Legal challenges have already emerged. One lawsuit argues that Trump’s proclamation "ignores other benefits of bringing H-1B workers to the United States, where they consume goods and services and pay taxes in the United States. Cutting off employers’ ability to employ H-1B workers will likely push some employers to outsource their work to other countries." David Bier, director of immigration studies at the Cato Institute, added that the U.S. already faced stiff competition from countries like Germany, the UK, Canada, Australia, and New Zealand, which all offer easier immigration pathways for skilled workers. "If other countries tout their immigration systems, they would become an option for workers and companies that’s going to be taken more frequently as a result of this action by the Trump administration further restricting the U.S. system," Bier said.

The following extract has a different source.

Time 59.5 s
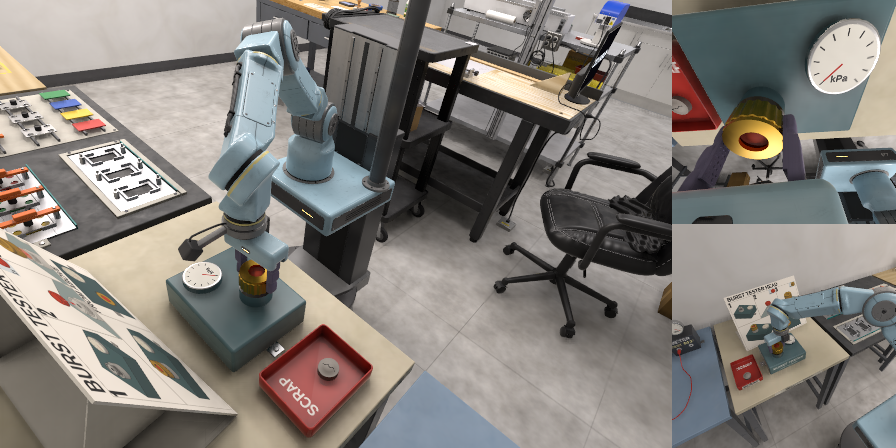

On Capitol Hill, the fee hike has sparked a fierce partisan divide. Rep. Suhas Subramanyam, D-Va., whose parents immigrated from India, condemned the policy as "a direct attack on our economy." He warned on September 20, "Companies are warning visa holders not to leave the U.S. Those outside the country have 24 hours to return or risk being denied. This isn’t immigration policy. This is economic sabotage." On the other hand, supporters of the administration’s approach, including Senators Charles Grassley, R-Iowa, and Richard Durbin, D-Ill., have reintroduced legislation focused on protecting American workers from being replaced by foreign labor.

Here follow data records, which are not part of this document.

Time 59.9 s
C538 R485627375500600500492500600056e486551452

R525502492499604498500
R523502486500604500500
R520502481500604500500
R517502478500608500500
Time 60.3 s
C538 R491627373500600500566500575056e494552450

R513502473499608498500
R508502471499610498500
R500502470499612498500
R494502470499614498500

Ronil Hira, an associate professor of political science at Howard University, sided with the administration’s critics of the old system. "The problem with the H-1B program is that there aren’t sufficient worker protections," Hira said. "Employers love the program because they make extra profit by exploiting it." He pointed to incidents like Disney’s 2015 replacement of 250 IT workers with lower-paid foreign talent, arguing that the prevailing wage requirements are too low and easily manipulated. "It sounds like a market wage, but it’s not an actual market wage," Hira explained. "It’s set so low so that an employer can pay 20 to 40 percent less than what the market wage is." Hira also noted that enforcement of wage protections is virtually nonexistent: "I’ve talked to people at Wage and Hour Division, there’s never been a case where they’ve actually investigated this and tried to enforce it."
As the dust settles, one thing is clear: Trump’s $100,000 H-1B fee has upended the calculus for companies, workers, and policymakers alike. Whether it will succeed in protecting American jobs or simply push talent and opportunity elsewhere remains a deeply contentious—and consequential—question for the nation’s future.